A coworkers dad is a retired surveyor for the government. He told stories of certain roads, used by the military, being left off official maps. Or, perhaps showing them as simple unimproved roads. Nothing that tanks or other heavy trucks could use.
I’m not sure if he was pulling our legs or not. It does make sense that special roads leading to missile silos or other secure facilities shouldn’t be listed on maps. I’ve heard the city of Oakridge TN, built to house workers for the Manhattan project, was a classified secret. They didn’t want outsiders even knowing there was a town there at that time.
Anyone have the straight dope on keeping secrets off maps? Are they still doing that in the Satellite age?
For the record, I live in Arkansas and have driven near the Titan II Missile sites. We had 18 of them. Scary as hell, knowing they were on the Soviet nuclear target list. I’m glad they are gone. Those roads were n the maps in the 1970’s. I’m not sure if they were in the late 40’s when those sites were built.
I’ve often heard maps are hard to find in totalitarian countries. It’s hard to launch a revolution if you don’t know where bases and other facilities are located.
Not quite perfectly related, but my company publishes a geographical database of sorts and we have added a few non-existant cities/towns. This is so that if someone copies our data and re-publishes it, we will be able to determine that it came from us.
Several years ago, I tried to look up a street map of the Air Force base I largely grew up on (7th grade through 12th) on Google Maps. The area was greyed out. I assume this was due to 9/11, but don’t know for sure. I just checked again and you can now see the streets.

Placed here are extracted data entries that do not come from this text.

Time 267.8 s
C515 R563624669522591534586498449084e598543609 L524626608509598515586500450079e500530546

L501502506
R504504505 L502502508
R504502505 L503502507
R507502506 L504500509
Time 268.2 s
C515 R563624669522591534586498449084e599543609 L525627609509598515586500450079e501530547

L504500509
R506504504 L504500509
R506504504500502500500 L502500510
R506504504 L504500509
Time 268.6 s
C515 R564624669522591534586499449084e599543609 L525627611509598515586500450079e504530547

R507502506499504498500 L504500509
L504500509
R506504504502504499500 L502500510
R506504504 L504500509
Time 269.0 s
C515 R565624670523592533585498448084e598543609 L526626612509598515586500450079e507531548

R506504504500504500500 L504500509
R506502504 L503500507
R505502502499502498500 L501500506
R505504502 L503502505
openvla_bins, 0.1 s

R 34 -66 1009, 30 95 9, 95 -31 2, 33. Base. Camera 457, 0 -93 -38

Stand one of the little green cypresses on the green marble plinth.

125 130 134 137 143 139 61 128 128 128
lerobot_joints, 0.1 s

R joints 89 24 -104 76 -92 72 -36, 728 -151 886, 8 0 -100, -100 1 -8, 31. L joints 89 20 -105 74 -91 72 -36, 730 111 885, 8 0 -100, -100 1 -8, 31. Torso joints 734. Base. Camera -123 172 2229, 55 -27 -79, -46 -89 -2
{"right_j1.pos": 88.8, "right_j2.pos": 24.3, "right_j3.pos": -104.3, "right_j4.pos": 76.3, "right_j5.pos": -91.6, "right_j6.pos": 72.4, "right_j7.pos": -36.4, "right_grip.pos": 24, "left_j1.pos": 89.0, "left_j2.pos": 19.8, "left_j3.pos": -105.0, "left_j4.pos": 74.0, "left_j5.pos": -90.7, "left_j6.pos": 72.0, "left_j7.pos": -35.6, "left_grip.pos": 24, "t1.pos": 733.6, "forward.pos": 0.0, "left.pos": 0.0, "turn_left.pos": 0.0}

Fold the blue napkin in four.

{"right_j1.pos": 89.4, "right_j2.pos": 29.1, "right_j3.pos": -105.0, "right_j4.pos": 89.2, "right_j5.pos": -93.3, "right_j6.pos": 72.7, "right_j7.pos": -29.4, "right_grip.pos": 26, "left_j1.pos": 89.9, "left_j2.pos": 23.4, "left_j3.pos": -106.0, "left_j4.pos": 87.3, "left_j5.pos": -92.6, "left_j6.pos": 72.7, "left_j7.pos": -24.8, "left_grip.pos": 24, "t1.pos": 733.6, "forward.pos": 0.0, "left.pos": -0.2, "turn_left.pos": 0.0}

Try growing up on a SAC base. Everyone knew we were a prime target, but never talked about it. Didn’t really think about it much, but certain things around the base were indicative of our status if you did think about them.
I know of one example in Sweden, the location can be seen on the actual map but it’s not visible in the aerial photograpy on Eniro. Compare this to what you can see on Google.
Don’t ask me who came up with the idea or why they even bother though.
I was about 4, I think, when my Dad took me for a hotdog at the stand in the center of the courtyard at his office building (The Pentagon.) He told me it was called “The Ground Zero Bar” by the people there. I don’t think he expected me to understand what that meant.
I’ve lived my whole life on ground zero, and it’s difficult to explain to other people what that feels like. How the evening news has a completely different import; and no, I haven’t missed a SOTU speech since third grade. (Well, this year’s is still in the DVR due to toddler issues . . . but)
Free-flowing information has been slowly but surely eating away at these “secret” roads and buildings.
A few years ago, you could not find the Concord Naval Weapons Station on Microsoft’s Terraserver or Google Maps/Earth - it was just blocked out. However, Russian-sourced aerial images were not hard to find on the web.
Now, all of the bunkers, tracks and roads are plainly visible on Google, even if maps still don’t show them - the GPS in my vehicle shows the main road ending a few yards past the gate, and a lot of empty space.
It doesn’t have anything to do with national security, but some of the larger strip mine complexes in places like Kentucky and West Virginia are as large as towns and have road systems that are as well developed. They don’t appear on maps.
The roof of the White House used to be greyed out on Google Earth. So was Dick Cheney’s place (Naval observatory). Nowadays, both are easily visible. Several other parts were blocked at one time - Sheepvaart in the Amsterdam harbour is still pixellated, even though it is a public museum (as well as a military base, I presume). The fact that the Netherlands can make (or persuade) Google to show or not show gives you an idea how much could be hidden. OTOH, I can make out the tennis courts and the one-hole golf course at Camp David (if I have it right -who else has a 1-holer?). You can even look at the cars in the parking areas. So… it seems that sensitivity to public sight is down a few notches over the years.
Could the explanation here be as simple as Google using a more recent image than eniro? I don’t know anything about this location, but I’ve run into that before when playing similar games.
eniro is a neat site. Its maps are much prettier than Google maps, but it only lets you see past zoom level 3 in Scandinavia. Sometimes it appears to load data outside and then obscure the area with black. Couldn’t reproduce it, but still fun to play with.
Were you allowed to bring them home? It would be neat to compare them to what Google shows. (Incidentally, the map layer of Google is completely blank for the DPRK. Masses of highways and town names outside the borders… nothing inside.)
The current Cambridge University Library exhibition Under Covers on the history of spying has a nice section explaining how the UK’s Ordnance Survey, the official mapping agency, obliterated sensitive sites on the sheets of the photographic survey of the country conducted over 1947-53, This was the Google Earth of its day and basically publically available, so they had to overlay images of fields onto military installations.
I believe a similar policy remains in place for sensitive installations - thus, until at least recently, OS printed maps with greyed-out prisons.
On a related note, the official Michigan Department of Transportation highway map briefly featured the towns of Goblu and Beatosu in the “spillover” northern Ohio portion of the map.